I wanted to create some music that would help me explore the idea of death and the irony of being afraid of the one thing that unites us all. People see death as a very negative thing but it has always been good for record sales and the environment. One person’s tragedy is a maggot’s lottery win. Sooner or later of course no one wins because maggots too will die and flies will die and the sun will burn out and eventually the last black holes will evaporate into nothing and a state of perfect mindless balance will be obtained without even a passing photon to mark how tidy everything has become. Perhaps this will be the precondition for a bright new universe to spontaneously explode into being. I hope not. It sounds like a lot of effort and it’s not like this universe has been a roaring success. It’s given us some nice things like vaccines and The Great British Bake Off but it doesn’t really seem to be FOR anything useful, just a lot of flaming gas and a selection of carbon based lifeforms doing their best to utterly destroy their biosphere.

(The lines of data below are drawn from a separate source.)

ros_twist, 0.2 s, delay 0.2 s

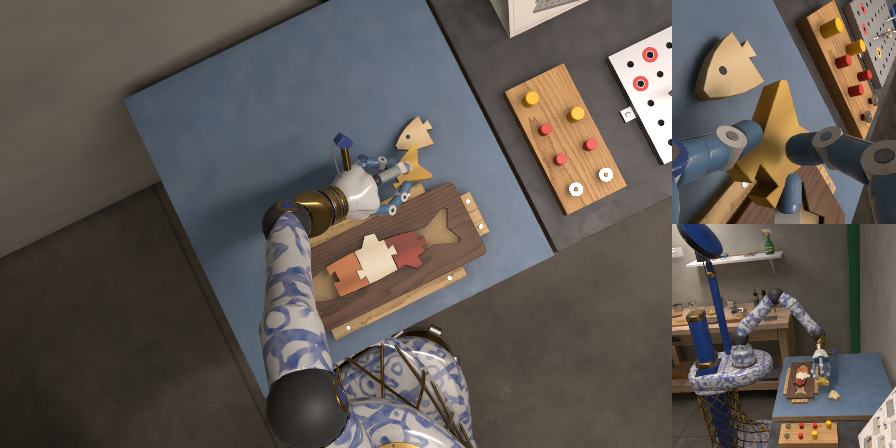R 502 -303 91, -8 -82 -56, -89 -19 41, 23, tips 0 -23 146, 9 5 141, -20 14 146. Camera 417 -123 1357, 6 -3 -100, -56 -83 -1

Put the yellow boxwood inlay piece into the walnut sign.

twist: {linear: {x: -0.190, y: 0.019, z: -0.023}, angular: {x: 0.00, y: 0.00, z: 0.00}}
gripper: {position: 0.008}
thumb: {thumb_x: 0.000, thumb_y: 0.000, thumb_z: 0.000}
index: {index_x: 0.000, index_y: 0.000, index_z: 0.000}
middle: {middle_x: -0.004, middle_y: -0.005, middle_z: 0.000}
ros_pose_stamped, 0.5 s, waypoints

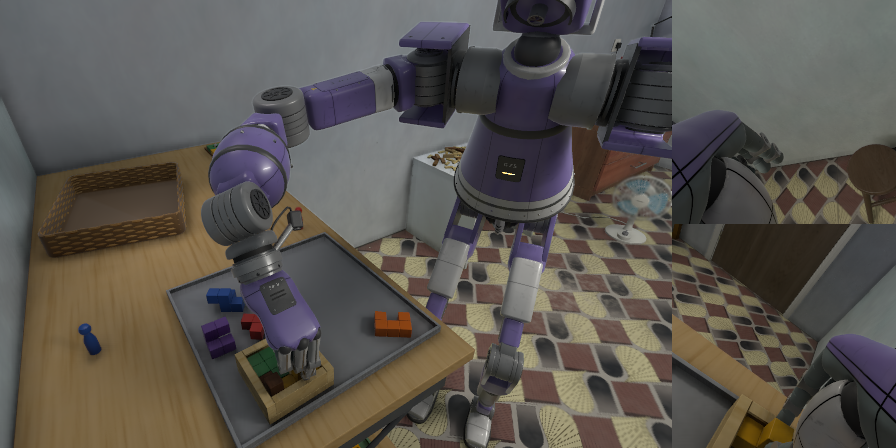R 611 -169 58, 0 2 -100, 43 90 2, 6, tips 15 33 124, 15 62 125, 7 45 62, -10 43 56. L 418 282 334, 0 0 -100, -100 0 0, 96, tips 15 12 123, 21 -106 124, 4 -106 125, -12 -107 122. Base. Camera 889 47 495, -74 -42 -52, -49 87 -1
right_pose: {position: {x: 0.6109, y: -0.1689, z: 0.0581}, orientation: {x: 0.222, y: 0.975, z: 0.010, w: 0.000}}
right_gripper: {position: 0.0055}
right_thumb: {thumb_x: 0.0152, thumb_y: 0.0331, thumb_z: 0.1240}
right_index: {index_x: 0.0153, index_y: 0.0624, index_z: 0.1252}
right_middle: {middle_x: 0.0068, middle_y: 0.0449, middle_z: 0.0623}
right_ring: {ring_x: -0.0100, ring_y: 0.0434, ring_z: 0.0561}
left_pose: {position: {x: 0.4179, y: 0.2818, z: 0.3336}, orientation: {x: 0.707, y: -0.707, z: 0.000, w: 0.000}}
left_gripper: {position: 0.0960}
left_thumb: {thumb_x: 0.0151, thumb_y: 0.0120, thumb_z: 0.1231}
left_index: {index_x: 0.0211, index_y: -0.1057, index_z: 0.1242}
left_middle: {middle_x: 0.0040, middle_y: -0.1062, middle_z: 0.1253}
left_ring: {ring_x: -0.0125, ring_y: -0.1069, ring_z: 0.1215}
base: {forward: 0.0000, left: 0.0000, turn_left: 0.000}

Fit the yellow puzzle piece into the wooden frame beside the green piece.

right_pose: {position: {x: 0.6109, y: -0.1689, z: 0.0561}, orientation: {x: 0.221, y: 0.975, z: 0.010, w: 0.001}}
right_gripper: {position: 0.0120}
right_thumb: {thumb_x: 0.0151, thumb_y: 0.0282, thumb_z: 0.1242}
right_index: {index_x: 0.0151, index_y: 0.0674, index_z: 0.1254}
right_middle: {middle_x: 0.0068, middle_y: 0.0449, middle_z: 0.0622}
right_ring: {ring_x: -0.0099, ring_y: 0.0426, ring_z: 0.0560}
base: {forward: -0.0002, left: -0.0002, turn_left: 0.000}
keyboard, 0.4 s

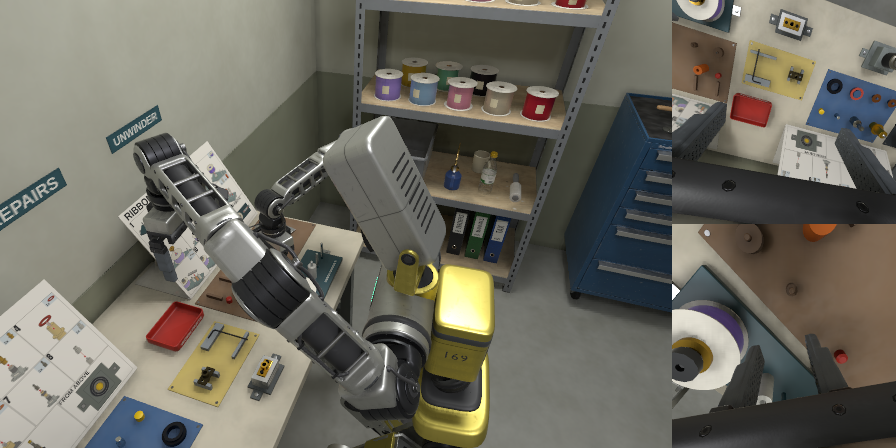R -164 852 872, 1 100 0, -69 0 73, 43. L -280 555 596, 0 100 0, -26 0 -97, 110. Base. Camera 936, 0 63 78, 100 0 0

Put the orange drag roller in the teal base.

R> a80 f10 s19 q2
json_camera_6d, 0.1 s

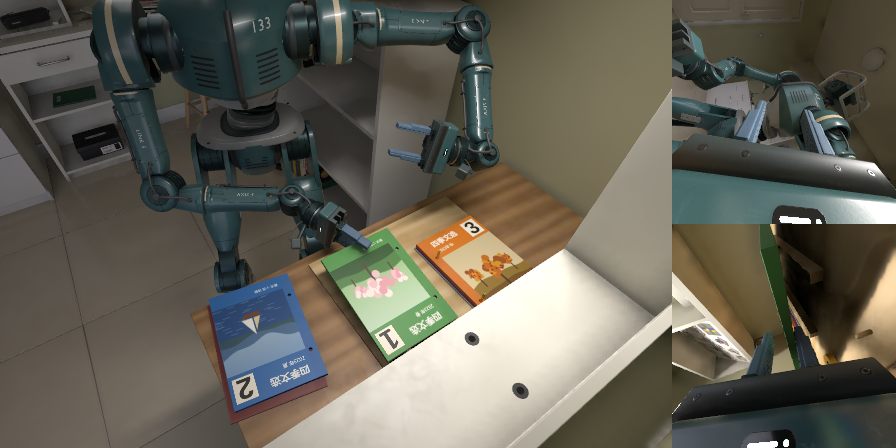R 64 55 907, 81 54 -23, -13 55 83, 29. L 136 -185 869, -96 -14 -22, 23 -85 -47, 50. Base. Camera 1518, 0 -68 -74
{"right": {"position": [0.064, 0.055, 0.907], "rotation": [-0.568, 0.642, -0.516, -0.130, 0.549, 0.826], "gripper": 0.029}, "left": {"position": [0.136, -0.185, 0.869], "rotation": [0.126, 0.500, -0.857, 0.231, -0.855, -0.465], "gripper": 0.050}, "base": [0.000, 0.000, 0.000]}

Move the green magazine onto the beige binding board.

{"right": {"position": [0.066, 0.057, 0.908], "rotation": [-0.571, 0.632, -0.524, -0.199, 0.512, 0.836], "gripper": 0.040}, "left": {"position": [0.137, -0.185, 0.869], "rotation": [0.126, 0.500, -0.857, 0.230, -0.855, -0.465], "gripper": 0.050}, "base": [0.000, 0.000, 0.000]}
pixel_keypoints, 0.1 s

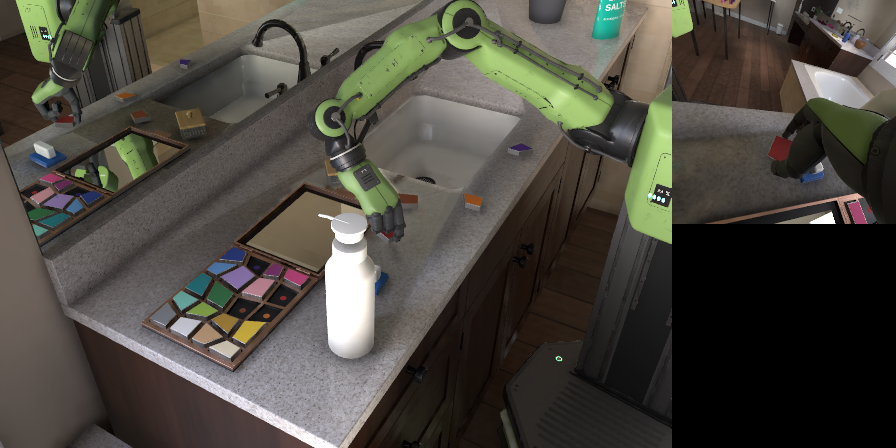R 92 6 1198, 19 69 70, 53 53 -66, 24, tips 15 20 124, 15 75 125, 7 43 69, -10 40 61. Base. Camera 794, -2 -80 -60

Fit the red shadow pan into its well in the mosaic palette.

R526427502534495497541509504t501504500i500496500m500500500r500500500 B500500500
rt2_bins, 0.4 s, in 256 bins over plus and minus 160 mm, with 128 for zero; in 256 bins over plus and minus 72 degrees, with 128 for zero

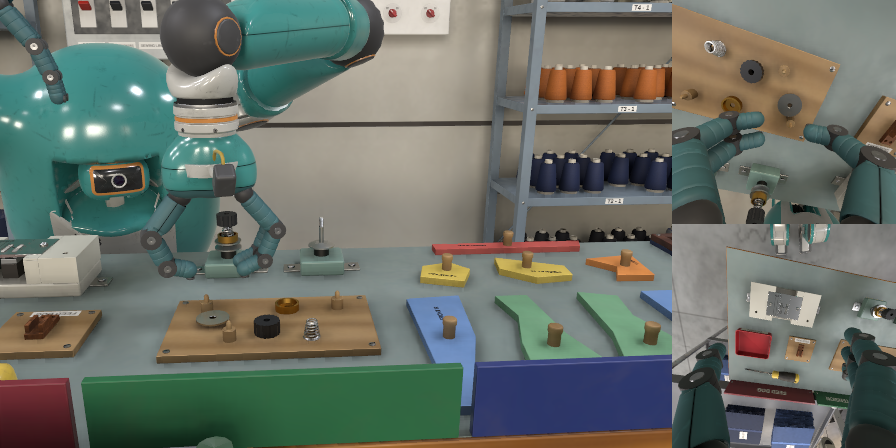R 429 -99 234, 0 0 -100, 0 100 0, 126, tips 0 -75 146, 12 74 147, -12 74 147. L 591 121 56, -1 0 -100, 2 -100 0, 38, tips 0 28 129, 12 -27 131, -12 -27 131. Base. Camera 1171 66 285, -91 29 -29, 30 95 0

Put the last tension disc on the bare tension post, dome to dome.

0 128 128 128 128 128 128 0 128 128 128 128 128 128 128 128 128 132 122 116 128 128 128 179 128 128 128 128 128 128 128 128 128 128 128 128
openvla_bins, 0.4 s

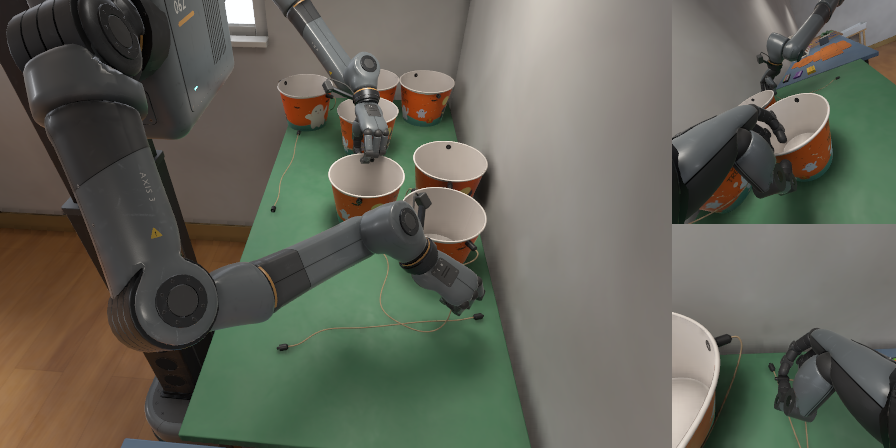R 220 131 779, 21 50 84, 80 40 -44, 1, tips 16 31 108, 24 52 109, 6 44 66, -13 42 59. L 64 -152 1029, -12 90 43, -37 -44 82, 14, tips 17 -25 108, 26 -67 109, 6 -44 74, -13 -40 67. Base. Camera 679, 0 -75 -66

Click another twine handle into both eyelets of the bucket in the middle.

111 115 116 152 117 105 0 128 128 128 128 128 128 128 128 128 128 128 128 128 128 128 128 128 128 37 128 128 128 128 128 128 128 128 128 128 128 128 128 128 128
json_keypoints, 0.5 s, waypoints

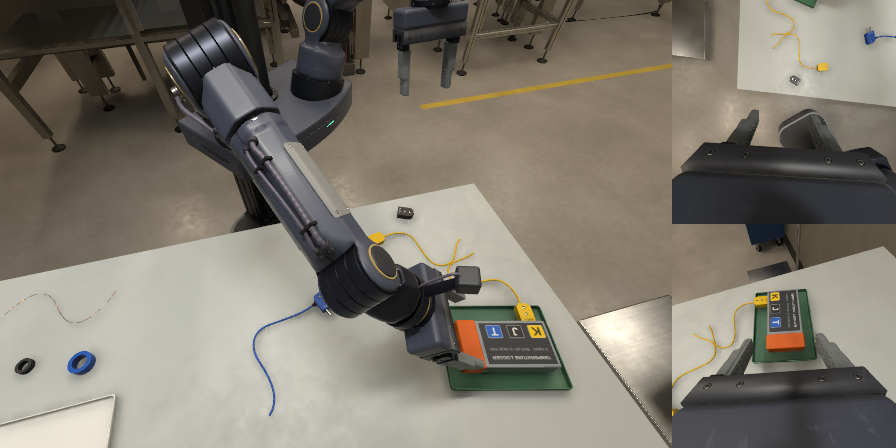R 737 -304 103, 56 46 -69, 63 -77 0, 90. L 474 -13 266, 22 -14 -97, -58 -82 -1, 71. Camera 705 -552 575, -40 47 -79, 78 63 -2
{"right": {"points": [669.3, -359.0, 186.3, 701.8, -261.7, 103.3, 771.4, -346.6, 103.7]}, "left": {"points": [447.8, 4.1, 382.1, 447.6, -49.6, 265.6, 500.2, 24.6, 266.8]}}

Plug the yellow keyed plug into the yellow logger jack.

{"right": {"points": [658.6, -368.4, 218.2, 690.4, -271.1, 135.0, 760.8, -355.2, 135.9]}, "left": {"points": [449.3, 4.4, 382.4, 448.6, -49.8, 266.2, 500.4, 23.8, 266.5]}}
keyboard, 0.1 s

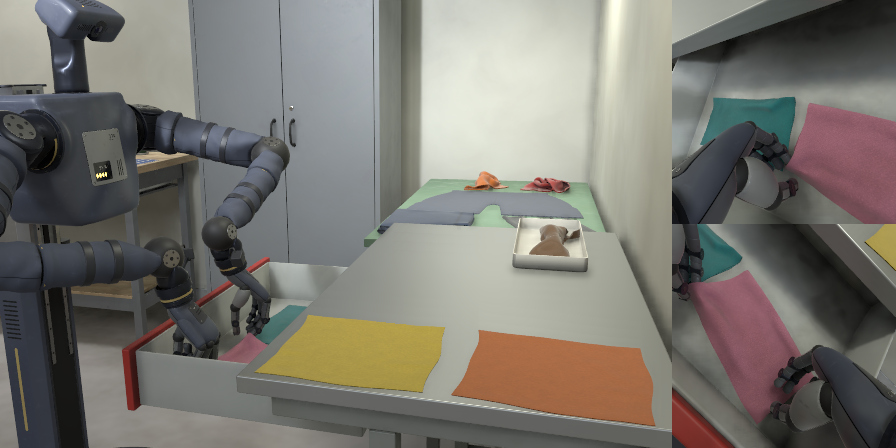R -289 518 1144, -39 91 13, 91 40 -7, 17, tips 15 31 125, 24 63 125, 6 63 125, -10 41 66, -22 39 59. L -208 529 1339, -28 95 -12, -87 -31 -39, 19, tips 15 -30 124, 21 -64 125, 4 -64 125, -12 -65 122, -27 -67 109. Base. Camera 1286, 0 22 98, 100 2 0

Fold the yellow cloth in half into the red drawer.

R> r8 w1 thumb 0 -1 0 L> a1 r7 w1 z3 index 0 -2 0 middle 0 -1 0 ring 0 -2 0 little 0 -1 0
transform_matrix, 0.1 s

If death is such a bad thing how come we’re so enthusiastically making species extinct?
A lot of pessimistic religious types see Armageddon as just around the corner. I think Armageddon started on 6th of August 1945 where humanity proved that they had the ability to wipe all life off the face of the Earth. Instead of recoiling in horror they deployed the atomic bomb and then did it again a few days later in case anyone had any doubts about how deeply our death urge went. A gun man shooting a second hostage just to make sure no one thinks the first one was a mistake. You can’t put the genie back in the bottle and now we’re all just waiting for the right combination of nutters to gain control of a nuclear arsenal and put the planet out of its misery. Like a village built on top of a volcano we point out the village has never been obliterated in an eruption before as if this was evidence of anything other than a run of good fortune. The house always wins and in this case the house has an excellent hand. If nuclear conflagration doesn’t get us then there’s farmers around the world doing their bit for human extinction by incubating the next deadly variant of flu in chickens permanently hopped up on antibiotics. All this so a few KFC executives can get rich off the back of Type 2 diabetes and heart disease. No one involved is exactly evil but then neither is salmonella. If war or pestilence won’t get the job done then we’ve still got famine driven by a runaway greenhouse effect to fall back on. On the upside turning the planet into an absolute shithole does reduce the likelihood of an alien invasion. Conquering the Earth when there are millions of other worlds in the galaxy would be like a Russian invasion force choosing to annex Luton.

All of which is a long winded way of saying that I’ve produced a noise album to accompany a daily meditation on death. It’s 40 minutes long which is almost 20 times too long for the average human attention span and almost exactly 40 times too long for my own. The soundscapes are produced with a single synthesiser line and I’ve tried to avoid an over-reliance on white noise and distortion in order to create something a little bit warmer and less abrasive. The emphasis here is on repetitive droning sounds that evolve quite slowly. Death Meditation 1 could be considered a collapse of sorts into a sea of hissing waves. Death Meditation 2 takes a more roundabout route which resolves towards a dull, moribund pulse. I’m always impressed by how much depth and texture you can find in a modern synthesiser without the need for additional plugins to modulate the sound. As always with noise music there are passages that work better than others, serendipity is a fine thing but it’s not the most reliable muse. Despite that I find the work as a whole quite soothing and relaxing, perfect for thinking about the futility of fear in the face of absolute certainty of annihilation.

Download for free at Bandcamp

Finally, I wanted to share one last piece of wisdom from Yamamoto Tsunetomo which seems particularly prescient about the way we live now.


“It is very important to give advice to a person to help them mend their ways. It is a compassionate and important duty. However, it is extremely difficult to comprehend how this advice should be given.”